W UDSK wprowadzono zajęcia dogoterapii. Pierwsze zajęcia prowadzone w Klinice Pediatrii i Onkologii już się odbyły. Poprowadził je owczarek węgierski mudi – Trufel.
Pomysł wprowadzenia takich nietypowych zajęć wypłynął od kierowniczki kliniki – dr Małgorzaty Sawickiej-Żukowskiej, która będąc na stażu w szpitalu Sant Joan de Déu w Barcelonie (Hiszpania) zobaczyła psy, które pracowały z pacjentami. Czworonogi różnych raz na co dzień towarzyszyły pacjentom onkologicznym. Zwierzęta były rzecz jasna specjalnie szkolone, by umiejętnie im pomagać.
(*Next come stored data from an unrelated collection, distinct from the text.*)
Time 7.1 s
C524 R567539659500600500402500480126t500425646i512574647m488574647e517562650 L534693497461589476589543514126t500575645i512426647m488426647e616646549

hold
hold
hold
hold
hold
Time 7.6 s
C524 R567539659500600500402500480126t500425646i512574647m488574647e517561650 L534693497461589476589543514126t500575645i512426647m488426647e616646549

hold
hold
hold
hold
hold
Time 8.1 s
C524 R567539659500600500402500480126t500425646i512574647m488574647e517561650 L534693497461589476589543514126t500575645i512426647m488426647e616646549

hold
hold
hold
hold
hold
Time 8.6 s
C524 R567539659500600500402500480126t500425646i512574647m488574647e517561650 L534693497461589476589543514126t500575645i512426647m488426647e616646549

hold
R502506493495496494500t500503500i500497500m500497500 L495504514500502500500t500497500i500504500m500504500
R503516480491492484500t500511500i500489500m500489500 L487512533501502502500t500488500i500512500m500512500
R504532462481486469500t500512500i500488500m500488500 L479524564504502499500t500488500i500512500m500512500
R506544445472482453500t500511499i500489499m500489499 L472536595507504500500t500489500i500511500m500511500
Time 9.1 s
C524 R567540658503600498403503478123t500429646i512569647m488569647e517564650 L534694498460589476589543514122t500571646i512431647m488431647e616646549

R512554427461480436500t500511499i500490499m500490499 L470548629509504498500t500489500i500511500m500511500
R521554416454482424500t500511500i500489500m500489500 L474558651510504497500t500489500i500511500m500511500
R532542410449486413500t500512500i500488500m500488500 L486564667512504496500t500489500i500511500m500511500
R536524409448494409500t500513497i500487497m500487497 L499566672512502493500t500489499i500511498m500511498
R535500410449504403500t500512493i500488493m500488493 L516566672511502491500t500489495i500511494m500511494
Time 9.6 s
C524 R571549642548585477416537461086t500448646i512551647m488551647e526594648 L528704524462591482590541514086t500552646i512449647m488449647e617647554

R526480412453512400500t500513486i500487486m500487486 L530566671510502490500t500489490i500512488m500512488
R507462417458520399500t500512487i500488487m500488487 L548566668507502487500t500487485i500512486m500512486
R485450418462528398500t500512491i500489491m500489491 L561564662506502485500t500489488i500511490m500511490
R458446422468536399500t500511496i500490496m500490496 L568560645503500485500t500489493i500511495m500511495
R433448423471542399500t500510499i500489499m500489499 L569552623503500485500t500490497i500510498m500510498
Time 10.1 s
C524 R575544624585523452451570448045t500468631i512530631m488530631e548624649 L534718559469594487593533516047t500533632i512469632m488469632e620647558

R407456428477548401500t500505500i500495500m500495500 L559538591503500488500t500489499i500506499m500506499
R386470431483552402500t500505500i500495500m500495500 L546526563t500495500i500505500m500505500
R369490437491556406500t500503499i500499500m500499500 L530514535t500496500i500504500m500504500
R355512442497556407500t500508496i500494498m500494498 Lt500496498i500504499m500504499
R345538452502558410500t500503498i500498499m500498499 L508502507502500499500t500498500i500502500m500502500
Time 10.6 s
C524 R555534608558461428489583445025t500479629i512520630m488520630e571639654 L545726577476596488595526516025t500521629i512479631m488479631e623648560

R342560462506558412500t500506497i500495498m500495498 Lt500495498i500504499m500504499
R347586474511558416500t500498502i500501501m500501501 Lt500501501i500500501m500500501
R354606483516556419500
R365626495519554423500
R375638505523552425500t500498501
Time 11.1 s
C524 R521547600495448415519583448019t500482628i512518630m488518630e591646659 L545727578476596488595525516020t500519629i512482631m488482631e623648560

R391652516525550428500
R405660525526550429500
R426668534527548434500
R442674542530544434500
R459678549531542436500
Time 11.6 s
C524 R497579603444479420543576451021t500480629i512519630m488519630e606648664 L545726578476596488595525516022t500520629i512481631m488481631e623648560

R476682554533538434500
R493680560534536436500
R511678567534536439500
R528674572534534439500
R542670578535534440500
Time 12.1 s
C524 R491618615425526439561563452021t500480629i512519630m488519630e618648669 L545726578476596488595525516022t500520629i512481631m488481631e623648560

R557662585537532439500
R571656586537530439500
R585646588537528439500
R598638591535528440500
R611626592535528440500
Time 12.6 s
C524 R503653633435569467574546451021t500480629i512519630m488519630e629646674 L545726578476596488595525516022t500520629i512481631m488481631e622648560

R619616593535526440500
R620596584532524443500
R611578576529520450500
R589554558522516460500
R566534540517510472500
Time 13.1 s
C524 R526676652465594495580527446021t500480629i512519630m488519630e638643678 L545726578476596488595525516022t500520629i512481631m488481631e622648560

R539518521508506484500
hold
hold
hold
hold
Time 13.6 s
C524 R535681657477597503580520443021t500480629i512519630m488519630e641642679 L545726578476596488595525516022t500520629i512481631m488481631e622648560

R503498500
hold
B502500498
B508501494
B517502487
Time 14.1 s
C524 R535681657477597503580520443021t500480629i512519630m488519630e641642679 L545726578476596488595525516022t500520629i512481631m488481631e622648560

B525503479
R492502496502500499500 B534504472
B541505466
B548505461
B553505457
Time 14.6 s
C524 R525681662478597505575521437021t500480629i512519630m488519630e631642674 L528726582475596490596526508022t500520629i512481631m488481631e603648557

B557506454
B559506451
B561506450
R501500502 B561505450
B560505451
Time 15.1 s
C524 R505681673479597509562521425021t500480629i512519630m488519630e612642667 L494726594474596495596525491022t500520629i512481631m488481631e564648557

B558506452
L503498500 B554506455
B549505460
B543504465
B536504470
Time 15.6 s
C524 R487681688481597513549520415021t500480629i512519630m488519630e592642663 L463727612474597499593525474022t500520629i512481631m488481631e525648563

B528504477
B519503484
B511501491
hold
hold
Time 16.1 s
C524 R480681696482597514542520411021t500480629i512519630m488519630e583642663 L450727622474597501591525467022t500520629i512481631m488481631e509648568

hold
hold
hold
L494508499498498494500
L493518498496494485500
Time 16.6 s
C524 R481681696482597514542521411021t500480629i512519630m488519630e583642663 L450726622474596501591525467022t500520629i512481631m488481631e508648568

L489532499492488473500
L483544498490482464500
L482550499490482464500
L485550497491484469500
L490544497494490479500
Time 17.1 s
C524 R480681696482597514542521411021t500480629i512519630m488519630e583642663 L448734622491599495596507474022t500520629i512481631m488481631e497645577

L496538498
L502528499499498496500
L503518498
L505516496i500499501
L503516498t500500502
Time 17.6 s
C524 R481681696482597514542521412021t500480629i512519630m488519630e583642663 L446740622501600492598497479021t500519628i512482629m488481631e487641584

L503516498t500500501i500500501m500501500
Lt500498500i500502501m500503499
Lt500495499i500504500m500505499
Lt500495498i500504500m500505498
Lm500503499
- One redukują stres, zmniejszają napięcie u pacjentów. Tam te psy są nawet w gabinetach zabiegowych podczas pobierania krwi. Leżą na kolanach u dzieci, po to, żeby minimalizować u nich stres i niepokój związany z procedurami bólowymi – tłumaczy dr Małgorzata
Sawicka-Żukowska.
W trakcie zajęć nie wolno było głaskać psa
Pierwsze zajęcia z dogoterapii w UDSK odbyły się w środę (7 maja). Zorganizowano je na placu zabaw przy klinice. Z tego względu udział w nich wzięli tylko ci pacjenci, których zdrowie pozwalało wyjść na zewnątrz. Trufel, który je poprowadził jest spokojny i przyjazny. Zaprezentował dzieciom swoje umiejętności, w tym przytulanie pluszowego misia. W trakcie zajęć nie można było jednak głaskać czworonoga i było to jeden z elementów zajęć, by uczyć dzieci odpowiedzialności w kontaktach ze zwierzętami.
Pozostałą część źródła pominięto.